The Changing Dynamics of Research Funding

Historically, research universities relied on federal grants to fund cutting-edge research aimed at discovering new drugs, devices, and diagnostics. The National Institutes of Health (NIH) budget, for instance, peaked in real purchasing terms at approximately $41.7 billion in 2022, but projections show a stagnation or slight decline because of federal budget cuts and inflation eating away at the purchasing power of NIH-funded scientists.

This reduction in basic science activity, exacerbated by the current U.S. administration’s threats to slash more dramatically, has prompted research institutions to rethink their business models.

Today, there is a growing emphasis on translational research—research that aims to transform scientific discoveries into practical applications that benefit society. The market is huge and growing. The global biotechnology market is expected to reach $2.4 trillion by 2028, according to a report by the Milken Institute.

COVID Disruptions That Are Here to Stay

The Covid-19 pandemic acted as a global shock to the life sciences innovation system, accelerating pre-existing trends and forcing a rapid re-evaluation of how and where innovation happens.

Before the pandemic, innovation was firmly concentrated in established hubs like Boston/Cambridge and the San Francisco Bay Area. The pandemic didn’t kill these centers of innovation; it further established their importance as hubs with spokes that are delivering new energy to the nodes in the network.

Figure 1. Capital growth shift in venture ecosystems. Percentage change in total invested capital comparing the post-COVID era (2022–2025) to the COVID-era baseline (2018–2021) for companies receiving a 1st Round deal between $2–15M. Emerging Hubs (150%) experienced higher relative capital growth than Established Hubs (46%) during this period transition.

Figure 2. Deal volume shift in venture ecosystems. Percentage change in the total number of deals comparing the post-COVID era (2022–2025) to the COVID-era baseline (2018–2021) for companies receiving a 1st Round deal between $2–15M. Deal volume contracted by 20.5% in Established Hubs but grew by 6% in Emerging Hubs, highlighting a structural shift in deal flow.

The post-COVID era (2022–2025) was compared to the COVID-era baseline (2018–2021) for companies on Pitchbook raising a 1st Round deal between $2–15M. Established hubs are defined as companies in MA and CA. Emerging hubs encompass companies in GA, IL, NJ, RI, and TX.

Investing in Homegrown Scientific Talent

Regional biotech hubs must attract and retain innovative faculty and researchers to be competitive.
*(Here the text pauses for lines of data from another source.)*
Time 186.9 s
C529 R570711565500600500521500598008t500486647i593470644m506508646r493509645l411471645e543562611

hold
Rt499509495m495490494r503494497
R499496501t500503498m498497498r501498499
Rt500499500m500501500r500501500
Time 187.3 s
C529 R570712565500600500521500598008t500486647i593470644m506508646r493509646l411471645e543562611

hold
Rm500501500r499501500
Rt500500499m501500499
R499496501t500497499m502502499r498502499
Younger academics are prioritizing the impact of their work beyond traditional publishing in peer-reviewed journals. A survey by the American Association of Universities found more than 70% of new faculty members now consider industry partnerships and translational research opportunities when choosing an institution.

Regions that effectively create and promote an environment conducive to innovation are reaping the benefits. Cities like Boston, San Francisco, and San Diego have become magnets for scientific and entrepreneurial talent because of their established biotech ecosystems. For example, the Massachusetts Biotechnology Council reported that Massachusetts is home to over 1,000 biotech companies, employing more than 60,000 people and generating over $5 billion in annual revenue.
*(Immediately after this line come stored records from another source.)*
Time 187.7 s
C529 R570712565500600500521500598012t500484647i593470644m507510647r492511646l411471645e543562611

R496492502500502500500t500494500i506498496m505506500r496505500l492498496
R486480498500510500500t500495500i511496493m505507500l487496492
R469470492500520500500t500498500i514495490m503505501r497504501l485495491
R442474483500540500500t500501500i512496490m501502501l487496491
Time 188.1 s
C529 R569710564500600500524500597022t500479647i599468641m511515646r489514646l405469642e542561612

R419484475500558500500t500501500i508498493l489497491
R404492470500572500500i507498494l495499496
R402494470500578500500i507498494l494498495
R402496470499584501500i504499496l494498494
Until recently, talented researchers who got their  training outside of the leading biotech clusters were exported along with adjacent intellectual property to the established biotech hubs. The top hubs are like suns – they have a strong gravitational pull. This made sense because these researchers and their ideas needed to be plugged into a rich environment full of local investors, CEOs, CMOs, pharma companies, and other partners.
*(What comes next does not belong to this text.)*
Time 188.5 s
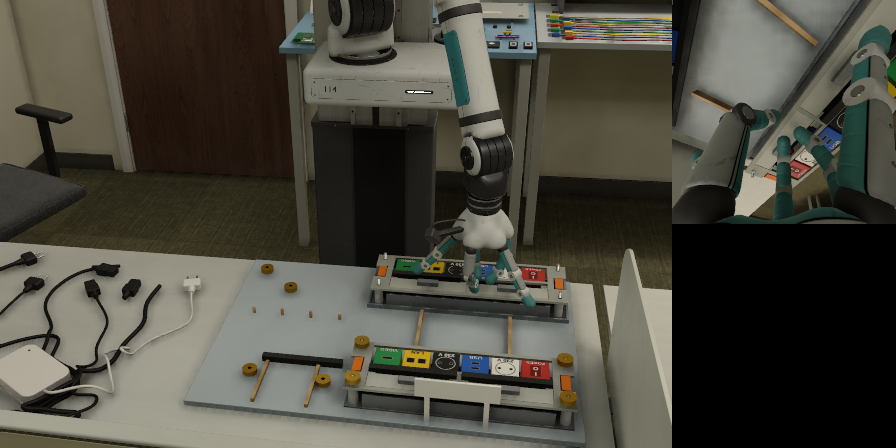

This export phenomenon is changing. Most top-tier research institutions and the regions they anchor are actively investing in the environment to retain the talent they have attracted. This investible talent migration is making it possible to start and scale companies in new geographies.

For example:

Nathan Gianneschi, professor, Northwestern University; co-founder, Grove Biopharma

• Nathan Gianneschi was recruited by Northwestern University for his work at the intersection of materials science, medicinal chemistry and synthetic biology. He launched Grove Biopharma in Chicago at Portal with his colleagues Paul Bertin and Geoff Duyk in 2021. The company closed a $30m series A earlier this year and are working on protein-like-polymers targeting protein-protein interactions.
• Sarah Hein got her Ph.D. at Baylor College of Medicine and partnered with professors Max Mamonkin and Malcolm Brenner to start March Biosciences in 2022 which has raised over $50 million including CPRIT funding and recently reported exciting preliminary data on their CD5-targeted CAR-T cell therapy for T-cell lymphoma. They decided to build their company in Houston at Portal.
  

  Sarah Hein, co-founder and CEO, March Biosciences

• UChicago recruited Ray Moellering to support his research in chemical biology. He started ReAx with seed funding from AbbVie Ventures, Portal and OMX to develop tools that manipulate protein structure, function and signaling to develop drugs addressing previously undruggable targets.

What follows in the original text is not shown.